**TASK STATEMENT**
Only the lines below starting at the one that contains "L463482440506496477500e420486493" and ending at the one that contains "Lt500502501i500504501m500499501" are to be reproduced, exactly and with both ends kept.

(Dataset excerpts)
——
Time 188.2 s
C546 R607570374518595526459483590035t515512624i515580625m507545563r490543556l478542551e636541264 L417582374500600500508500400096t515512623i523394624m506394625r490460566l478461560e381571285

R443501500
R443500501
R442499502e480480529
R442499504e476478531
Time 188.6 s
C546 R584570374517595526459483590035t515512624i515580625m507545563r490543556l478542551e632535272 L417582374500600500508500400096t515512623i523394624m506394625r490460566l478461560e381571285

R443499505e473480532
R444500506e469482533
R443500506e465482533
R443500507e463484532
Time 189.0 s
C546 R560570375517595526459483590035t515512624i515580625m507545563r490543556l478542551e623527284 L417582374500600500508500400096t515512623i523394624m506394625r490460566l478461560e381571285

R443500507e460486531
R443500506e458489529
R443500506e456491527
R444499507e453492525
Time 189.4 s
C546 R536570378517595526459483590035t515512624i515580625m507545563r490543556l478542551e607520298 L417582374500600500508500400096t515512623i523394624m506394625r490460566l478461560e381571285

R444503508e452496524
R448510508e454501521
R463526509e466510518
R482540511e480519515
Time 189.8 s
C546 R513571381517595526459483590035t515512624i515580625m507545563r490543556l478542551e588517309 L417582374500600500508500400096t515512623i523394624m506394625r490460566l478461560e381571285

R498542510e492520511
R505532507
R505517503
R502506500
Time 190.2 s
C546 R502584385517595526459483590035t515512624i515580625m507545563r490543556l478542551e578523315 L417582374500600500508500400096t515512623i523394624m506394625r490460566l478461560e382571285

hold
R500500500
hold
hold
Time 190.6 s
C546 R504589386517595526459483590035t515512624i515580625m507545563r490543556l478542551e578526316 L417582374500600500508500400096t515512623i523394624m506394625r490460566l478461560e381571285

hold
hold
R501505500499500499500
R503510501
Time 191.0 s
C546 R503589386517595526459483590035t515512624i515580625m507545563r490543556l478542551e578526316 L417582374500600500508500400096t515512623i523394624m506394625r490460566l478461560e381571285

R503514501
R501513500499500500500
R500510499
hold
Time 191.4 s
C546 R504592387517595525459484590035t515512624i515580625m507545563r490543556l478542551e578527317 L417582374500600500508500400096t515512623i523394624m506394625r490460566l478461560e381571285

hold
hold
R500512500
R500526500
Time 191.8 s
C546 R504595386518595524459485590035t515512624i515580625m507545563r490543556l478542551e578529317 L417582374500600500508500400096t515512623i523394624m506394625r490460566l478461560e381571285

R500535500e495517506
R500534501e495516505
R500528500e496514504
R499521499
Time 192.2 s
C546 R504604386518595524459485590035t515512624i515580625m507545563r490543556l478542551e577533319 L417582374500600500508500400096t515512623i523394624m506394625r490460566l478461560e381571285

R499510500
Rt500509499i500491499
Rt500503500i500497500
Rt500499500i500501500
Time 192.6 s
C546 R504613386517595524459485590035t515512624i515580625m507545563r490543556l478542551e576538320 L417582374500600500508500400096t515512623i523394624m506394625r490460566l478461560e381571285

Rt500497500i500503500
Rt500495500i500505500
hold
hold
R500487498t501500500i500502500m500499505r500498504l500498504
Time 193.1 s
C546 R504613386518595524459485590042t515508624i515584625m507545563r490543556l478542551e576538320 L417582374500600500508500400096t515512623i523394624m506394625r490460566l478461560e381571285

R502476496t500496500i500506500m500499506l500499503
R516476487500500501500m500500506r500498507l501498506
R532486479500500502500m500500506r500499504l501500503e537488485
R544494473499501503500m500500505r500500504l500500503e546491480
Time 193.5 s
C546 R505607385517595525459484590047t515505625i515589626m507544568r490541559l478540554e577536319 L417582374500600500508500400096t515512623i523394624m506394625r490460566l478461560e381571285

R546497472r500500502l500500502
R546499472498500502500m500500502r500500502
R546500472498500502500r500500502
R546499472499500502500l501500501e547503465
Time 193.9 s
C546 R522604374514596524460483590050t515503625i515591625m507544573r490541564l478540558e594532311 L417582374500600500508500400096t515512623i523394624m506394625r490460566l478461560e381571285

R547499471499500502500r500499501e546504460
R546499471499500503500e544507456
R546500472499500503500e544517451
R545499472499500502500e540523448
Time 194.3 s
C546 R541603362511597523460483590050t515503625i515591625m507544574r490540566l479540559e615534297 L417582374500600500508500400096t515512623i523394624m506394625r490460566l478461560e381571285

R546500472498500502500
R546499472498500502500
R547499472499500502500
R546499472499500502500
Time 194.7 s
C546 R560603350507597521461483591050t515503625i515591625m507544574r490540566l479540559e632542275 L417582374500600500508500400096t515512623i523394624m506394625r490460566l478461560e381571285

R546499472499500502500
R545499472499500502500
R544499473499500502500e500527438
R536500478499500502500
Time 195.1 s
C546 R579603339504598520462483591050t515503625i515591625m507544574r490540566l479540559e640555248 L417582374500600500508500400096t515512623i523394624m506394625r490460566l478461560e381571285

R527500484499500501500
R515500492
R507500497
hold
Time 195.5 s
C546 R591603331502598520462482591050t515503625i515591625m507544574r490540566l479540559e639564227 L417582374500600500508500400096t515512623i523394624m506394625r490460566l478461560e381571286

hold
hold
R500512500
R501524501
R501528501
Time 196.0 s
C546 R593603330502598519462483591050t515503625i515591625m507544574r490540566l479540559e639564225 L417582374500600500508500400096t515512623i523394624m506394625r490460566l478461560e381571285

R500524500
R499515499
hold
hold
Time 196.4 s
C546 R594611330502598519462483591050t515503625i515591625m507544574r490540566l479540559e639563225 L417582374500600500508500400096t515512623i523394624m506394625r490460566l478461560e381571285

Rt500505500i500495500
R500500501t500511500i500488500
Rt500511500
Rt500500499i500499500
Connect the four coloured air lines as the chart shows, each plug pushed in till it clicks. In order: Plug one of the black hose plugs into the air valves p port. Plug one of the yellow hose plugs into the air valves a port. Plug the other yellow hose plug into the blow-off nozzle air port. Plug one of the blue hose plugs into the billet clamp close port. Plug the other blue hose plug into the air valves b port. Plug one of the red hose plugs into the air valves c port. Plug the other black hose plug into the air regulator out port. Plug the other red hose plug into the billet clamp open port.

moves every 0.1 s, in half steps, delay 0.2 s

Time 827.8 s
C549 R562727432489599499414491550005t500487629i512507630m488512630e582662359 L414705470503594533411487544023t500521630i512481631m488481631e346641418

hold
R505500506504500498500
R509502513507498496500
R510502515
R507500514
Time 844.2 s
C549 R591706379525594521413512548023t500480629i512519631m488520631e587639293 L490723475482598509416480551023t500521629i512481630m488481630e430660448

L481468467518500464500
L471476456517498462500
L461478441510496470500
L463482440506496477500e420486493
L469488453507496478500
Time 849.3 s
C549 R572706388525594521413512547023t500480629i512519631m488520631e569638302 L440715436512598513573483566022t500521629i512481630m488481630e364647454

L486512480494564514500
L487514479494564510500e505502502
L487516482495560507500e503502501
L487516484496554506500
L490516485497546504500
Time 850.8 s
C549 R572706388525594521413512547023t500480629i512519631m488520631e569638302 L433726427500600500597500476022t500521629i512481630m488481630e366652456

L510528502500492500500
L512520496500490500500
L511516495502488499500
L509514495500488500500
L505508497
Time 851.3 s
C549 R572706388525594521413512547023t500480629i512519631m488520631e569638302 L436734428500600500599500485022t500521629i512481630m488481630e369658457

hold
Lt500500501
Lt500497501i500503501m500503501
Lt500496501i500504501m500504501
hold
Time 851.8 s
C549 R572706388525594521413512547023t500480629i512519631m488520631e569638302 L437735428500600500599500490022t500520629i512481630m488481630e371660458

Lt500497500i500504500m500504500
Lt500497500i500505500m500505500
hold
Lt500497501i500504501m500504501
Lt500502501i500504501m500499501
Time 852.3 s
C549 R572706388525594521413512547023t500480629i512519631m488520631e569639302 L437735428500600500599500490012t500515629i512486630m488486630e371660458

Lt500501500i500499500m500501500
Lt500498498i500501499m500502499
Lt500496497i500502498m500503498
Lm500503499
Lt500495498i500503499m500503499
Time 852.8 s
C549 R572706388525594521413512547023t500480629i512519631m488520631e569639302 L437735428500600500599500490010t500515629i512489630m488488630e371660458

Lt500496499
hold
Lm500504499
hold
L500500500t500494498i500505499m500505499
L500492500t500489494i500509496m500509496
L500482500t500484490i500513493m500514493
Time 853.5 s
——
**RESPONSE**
L463482440506496477500e420486493
L469488453507496478500
Time 849.3 s
C549 R572706388525594521413512547023t500480629i512519631m488520631e569638302 L440715436512598513573483566022t500521629i512481630m488481630e364647454

L486512480494564514500
L487514479494564510500e505502502
L487516482495560507500e503502501
L487516484496554506500
L490516485497546504500
Time 850.8 s
C549 R572706388525594521413512547023t500480629i512519631m488520631e569638302 L433726427500600500597500476022t500521629i512481630m488481630e366652456

L510528502500492500500
L512520496500490500500
L511516495502488499500
L509514495500488500500
L505508497
Time 851.3 s
C549 R572706388525594521413512547023t500480629i512519631m488520631e569638302 L436734428500600500599500485022t500521629i512481630m488481630e369658457

hold
Lt500500501
Lt500497501i500503501m500503501
Lt500496501i500504501m500504501
hold
Time 851.8 s
C549 R572706388525594521413512547023t500480629i512519631m488520631e569638302 L437735428500600500599500490022t500520629i512481630m488481630e371660458

Lt500497500i500504500m500504500
Lt500497500i500505500m500505500
hold
Lt500497501i500504501m500504501
Lt500502501i500504501m500499501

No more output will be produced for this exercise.